Отодвинув висящую шкуру, Люб заглянул к нёйд. Она спала, завернувшись в такие же шкуры, густой палевый ворс пах чем-то пряным, возможно, нарочно обработанный от насекомых. Сканер нашел в нем желтую сухую пыльцу. Горсть ворсинок врач выстриг на образцы. Убедившись, что сон женщины ровен и крепок, врач осторожно опустил шкуру и заглянул в еще одну похожую нору. Там травяной запах сделался резче, заставив Люба чихнуть. Слой выделанных шкур, одежда для зимы и лета, меховая зимняя обувь — похоже, до снега, а он должен был быть на Даринге обильным, нёйд обходилась без обуви.

Люб заснял и обмерил лежащее сверху. Заметив на шкурах утолщение, сунул руку наугад, нащупал гладкое и твердое и вытянул статуэтку оленя в двенадцать сантиметров высотой. Безрогого, скорее всего, самочки. Была она рыжая, с коротким выбеленным хвостиком и пятнышками на крупе. Кроме этих пятнышек и белой раскраски хвоста и морды, вся оленюшка была вырезана из цельного куска медового дерева и натерта смолой, защищавшей от гниения. Но, в отличие от лака, эта смола не сделала дерево скользким и давала ощутить живую фактуру. И зверь больше напоминал земных, чем местные неуклюжие разновидности.

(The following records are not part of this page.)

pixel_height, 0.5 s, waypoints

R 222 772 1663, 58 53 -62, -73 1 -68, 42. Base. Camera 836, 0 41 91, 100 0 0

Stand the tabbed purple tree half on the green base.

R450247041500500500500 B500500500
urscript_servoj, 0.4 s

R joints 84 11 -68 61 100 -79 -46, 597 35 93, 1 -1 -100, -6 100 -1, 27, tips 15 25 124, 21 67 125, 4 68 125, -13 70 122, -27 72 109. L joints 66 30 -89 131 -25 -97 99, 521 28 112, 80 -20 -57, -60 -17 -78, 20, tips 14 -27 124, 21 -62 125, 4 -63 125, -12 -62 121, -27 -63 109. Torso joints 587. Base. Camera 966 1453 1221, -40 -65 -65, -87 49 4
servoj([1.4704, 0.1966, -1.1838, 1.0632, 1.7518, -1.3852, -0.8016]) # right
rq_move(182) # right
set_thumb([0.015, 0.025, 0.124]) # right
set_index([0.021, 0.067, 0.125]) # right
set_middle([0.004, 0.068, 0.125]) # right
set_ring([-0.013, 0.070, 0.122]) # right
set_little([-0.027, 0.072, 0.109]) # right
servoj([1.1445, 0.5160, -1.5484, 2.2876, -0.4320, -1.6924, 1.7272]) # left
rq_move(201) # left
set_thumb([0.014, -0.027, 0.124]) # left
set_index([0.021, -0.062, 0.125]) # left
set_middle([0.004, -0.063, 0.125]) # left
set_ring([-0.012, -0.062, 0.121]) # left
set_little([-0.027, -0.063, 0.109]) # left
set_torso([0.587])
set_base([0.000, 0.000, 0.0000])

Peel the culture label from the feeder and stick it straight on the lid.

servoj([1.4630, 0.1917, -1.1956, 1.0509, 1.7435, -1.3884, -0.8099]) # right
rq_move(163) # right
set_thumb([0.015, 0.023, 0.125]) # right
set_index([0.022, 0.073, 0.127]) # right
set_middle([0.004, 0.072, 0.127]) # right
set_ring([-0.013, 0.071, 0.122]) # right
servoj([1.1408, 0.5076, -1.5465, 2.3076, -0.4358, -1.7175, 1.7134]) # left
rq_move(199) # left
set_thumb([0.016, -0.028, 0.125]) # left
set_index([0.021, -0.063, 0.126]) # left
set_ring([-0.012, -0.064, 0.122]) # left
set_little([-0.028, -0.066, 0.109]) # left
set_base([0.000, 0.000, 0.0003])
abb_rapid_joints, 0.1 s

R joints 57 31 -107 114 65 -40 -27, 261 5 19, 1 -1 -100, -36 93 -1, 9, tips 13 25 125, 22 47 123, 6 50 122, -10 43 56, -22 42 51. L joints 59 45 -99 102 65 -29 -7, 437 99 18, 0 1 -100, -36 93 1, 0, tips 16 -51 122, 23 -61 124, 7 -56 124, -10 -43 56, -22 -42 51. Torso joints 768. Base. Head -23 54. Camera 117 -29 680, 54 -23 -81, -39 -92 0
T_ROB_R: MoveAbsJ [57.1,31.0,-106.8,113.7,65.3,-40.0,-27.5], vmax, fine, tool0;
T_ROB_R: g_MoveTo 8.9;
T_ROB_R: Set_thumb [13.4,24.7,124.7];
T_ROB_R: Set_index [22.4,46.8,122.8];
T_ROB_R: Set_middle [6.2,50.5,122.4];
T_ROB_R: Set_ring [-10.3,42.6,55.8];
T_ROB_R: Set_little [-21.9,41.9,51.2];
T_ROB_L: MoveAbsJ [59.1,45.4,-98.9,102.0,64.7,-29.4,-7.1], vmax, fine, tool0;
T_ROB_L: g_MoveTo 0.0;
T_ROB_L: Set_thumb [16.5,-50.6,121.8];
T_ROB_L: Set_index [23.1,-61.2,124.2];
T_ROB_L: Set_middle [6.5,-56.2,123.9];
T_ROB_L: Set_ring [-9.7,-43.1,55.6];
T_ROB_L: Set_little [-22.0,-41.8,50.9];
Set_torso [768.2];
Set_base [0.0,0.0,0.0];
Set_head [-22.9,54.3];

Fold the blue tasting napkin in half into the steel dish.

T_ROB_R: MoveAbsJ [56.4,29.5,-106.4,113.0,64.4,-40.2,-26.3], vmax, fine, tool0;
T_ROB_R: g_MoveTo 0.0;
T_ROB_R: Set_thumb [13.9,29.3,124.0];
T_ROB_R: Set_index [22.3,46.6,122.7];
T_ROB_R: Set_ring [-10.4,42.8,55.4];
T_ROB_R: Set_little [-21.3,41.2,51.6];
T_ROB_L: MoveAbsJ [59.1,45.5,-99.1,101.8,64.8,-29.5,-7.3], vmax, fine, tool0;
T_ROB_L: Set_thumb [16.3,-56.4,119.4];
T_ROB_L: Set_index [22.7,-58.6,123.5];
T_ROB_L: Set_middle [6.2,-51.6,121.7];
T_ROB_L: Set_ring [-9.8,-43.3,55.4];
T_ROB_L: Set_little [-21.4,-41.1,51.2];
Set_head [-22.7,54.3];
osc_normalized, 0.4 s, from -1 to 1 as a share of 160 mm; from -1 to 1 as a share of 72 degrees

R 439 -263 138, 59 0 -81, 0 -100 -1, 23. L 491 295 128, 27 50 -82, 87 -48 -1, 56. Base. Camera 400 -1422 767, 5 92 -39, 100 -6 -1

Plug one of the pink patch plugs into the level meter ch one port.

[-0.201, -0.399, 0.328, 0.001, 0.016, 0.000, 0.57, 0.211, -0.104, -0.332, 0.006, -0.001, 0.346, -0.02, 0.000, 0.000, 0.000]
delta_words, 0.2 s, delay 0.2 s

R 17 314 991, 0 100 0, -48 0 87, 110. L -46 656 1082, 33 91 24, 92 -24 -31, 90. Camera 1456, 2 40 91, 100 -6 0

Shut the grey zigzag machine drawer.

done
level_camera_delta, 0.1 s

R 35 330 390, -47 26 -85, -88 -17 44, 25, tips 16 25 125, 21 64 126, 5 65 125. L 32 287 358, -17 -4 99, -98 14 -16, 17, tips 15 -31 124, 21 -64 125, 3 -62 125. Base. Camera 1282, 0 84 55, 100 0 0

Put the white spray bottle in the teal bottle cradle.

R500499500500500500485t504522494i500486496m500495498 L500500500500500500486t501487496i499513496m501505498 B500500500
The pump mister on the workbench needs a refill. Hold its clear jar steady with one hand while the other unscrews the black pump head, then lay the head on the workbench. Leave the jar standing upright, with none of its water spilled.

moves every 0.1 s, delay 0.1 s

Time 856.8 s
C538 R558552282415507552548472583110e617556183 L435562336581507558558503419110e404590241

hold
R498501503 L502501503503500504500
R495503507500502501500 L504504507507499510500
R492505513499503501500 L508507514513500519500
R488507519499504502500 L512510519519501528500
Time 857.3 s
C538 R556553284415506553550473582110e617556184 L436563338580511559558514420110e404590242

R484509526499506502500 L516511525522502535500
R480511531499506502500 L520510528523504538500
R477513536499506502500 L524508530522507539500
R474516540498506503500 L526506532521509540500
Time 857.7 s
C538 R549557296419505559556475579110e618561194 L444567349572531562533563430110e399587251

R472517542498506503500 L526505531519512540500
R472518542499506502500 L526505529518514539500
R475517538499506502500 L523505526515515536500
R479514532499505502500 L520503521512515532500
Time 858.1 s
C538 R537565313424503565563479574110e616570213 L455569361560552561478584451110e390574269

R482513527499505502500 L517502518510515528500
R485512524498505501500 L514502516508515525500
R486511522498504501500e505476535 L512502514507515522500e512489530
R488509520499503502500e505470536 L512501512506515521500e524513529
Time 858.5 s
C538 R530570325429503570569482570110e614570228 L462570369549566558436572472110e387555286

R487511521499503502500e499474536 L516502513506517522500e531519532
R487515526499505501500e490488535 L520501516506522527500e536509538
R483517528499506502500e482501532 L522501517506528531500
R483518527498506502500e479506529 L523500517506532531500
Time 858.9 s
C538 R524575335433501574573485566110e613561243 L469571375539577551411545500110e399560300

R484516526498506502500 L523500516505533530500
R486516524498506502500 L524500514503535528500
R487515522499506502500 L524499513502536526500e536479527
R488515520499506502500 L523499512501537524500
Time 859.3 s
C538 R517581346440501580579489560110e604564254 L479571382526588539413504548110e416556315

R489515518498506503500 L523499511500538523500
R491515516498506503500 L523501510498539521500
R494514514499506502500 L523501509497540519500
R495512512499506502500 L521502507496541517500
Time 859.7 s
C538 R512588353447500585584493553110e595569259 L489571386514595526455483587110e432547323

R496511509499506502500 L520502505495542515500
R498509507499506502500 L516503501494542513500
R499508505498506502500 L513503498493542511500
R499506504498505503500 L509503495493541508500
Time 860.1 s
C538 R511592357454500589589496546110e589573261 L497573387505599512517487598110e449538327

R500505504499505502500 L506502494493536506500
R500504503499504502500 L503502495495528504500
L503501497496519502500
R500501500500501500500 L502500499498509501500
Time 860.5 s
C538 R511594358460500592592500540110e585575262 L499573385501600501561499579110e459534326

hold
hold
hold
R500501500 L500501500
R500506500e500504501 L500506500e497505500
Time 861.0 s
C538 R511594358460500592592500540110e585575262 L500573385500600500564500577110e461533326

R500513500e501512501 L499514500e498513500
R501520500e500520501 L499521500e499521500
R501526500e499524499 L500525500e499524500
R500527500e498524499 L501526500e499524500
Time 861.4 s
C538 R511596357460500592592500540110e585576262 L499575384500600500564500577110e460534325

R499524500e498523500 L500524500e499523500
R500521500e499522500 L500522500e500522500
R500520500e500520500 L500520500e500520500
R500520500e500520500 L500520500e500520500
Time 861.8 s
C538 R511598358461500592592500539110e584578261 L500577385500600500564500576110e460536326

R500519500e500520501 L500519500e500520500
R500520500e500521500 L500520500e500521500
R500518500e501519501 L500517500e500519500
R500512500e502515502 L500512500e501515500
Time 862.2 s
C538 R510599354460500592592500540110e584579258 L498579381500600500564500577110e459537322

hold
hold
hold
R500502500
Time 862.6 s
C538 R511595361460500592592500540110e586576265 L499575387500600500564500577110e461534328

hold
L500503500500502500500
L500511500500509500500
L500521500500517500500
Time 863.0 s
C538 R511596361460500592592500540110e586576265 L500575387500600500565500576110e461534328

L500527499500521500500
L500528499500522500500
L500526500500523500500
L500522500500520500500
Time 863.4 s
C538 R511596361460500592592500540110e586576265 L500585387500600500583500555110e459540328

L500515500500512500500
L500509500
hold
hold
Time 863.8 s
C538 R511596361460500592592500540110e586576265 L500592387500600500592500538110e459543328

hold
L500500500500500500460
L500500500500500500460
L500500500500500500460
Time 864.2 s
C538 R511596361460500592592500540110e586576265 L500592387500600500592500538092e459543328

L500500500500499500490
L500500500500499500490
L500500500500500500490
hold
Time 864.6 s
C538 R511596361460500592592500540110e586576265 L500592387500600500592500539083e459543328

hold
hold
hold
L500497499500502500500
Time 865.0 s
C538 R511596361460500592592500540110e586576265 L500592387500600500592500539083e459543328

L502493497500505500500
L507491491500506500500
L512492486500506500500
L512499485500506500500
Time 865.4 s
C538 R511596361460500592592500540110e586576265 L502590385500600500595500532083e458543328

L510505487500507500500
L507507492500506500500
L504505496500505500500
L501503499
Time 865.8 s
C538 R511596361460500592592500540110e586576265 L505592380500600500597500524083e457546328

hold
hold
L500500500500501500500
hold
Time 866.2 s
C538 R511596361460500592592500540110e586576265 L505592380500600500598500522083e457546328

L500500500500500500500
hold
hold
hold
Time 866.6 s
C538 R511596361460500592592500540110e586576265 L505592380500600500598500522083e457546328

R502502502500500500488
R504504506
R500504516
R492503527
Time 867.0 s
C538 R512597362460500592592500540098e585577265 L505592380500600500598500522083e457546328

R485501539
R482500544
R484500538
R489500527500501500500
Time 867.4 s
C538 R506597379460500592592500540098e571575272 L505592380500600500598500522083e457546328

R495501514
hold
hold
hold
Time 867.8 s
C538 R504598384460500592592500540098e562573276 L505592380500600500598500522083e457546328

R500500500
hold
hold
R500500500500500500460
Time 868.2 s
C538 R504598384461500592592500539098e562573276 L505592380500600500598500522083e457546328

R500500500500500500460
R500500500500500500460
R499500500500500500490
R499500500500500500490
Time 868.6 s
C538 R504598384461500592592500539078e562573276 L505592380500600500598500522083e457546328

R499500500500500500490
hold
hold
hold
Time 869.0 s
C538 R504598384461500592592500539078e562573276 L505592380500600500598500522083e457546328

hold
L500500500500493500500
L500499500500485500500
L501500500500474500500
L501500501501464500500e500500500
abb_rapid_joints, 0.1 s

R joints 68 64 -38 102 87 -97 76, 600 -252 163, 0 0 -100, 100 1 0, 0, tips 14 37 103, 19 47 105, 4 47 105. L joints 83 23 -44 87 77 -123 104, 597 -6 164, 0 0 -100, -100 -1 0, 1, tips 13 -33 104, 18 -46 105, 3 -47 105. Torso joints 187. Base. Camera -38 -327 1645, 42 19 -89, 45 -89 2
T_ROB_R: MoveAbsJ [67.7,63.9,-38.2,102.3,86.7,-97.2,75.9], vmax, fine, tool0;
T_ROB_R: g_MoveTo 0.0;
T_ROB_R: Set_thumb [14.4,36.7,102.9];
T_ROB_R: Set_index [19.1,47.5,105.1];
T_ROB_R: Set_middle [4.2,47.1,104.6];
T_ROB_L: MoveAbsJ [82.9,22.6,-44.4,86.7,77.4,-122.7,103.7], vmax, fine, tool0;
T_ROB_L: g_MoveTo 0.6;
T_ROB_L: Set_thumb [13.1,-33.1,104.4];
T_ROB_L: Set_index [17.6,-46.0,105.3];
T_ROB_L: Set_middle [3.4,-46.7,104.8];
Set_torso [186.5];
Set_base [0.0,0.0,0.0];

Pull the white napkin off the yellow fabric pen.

— Эй! Я уже кладовую обмерил, а ты тут согнутый стоишь!

Врач едва ли не со скрипом распрямился: так затекла спина.

— Там все так разумно устроено. Ручей ледяной, в нем продукты не портятся. Птички подкопченные висят, зайцы… И запасной выход наружу. Я выглядывал — от черепов прям иллюминация…

Риндир заметил статуэтку и нежно принял в ладони. Повертел:

— Она сама вырезала? Или…

Люб снова сунул оленя под шкуры.

— Завтра сам спросишь. А теперь — спать.

— Я снаружи устроюсь, — известил Риндир. — Мне еще спальник с дуба снимать. Люб, не желая протискиваться в лаз, улегся на спальник у очага. Но ворочался еще долго. День тек перед глазами, поворачиваясь то одной, то другой гранью. Врач то бегал по пуще огромным котом, неся в зубах теплую пеструю птицу, то снимал с гибкой березы нёйд-ворона, распугав скунсовой вонью ее врагов. То тяжело спускался с горы и шел подсвеченной тропой по болоту. То бегал, как ошпаренный, поджигая светильники-черепа… И, уже проваливаясь в сон, раскрытым разумом поймал последний солнечный луч — изумрудно-зеленый, как трава, которой порос холм-жилище. Сплелся с ним мыслью и наконец спокойно уснул.